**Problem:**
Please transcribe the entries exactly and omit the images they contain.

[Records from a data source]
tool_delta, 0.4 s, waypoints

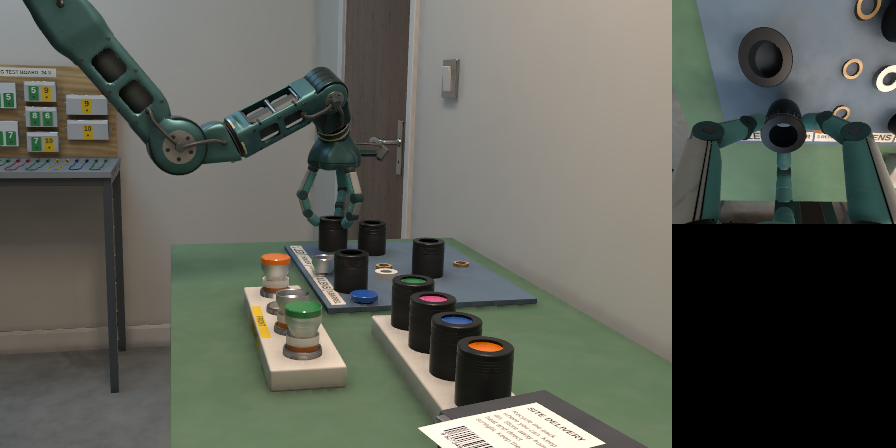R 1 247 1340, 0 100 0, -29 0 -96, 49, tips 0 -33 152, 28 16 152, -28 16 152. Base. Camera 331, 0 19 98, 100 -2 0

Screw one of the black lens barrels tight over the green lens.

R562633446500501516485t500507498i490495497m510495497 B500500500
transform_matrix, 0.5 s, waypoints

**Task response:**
tool_delta, 0.4 s, waypoints

R 1 247 1340, 0 100 0, -29 0 -96, 49, tips 0 -33 152, 28 16 152, -28 16 152. Base. Camera 331, 0 19 98, 100 -2 0

Screw one of the black lens barrels tight over the green lens.

R562633446500501516485t500507498i490495497m510495497 B500500500
transform_matrix, 0.5 s, waypoints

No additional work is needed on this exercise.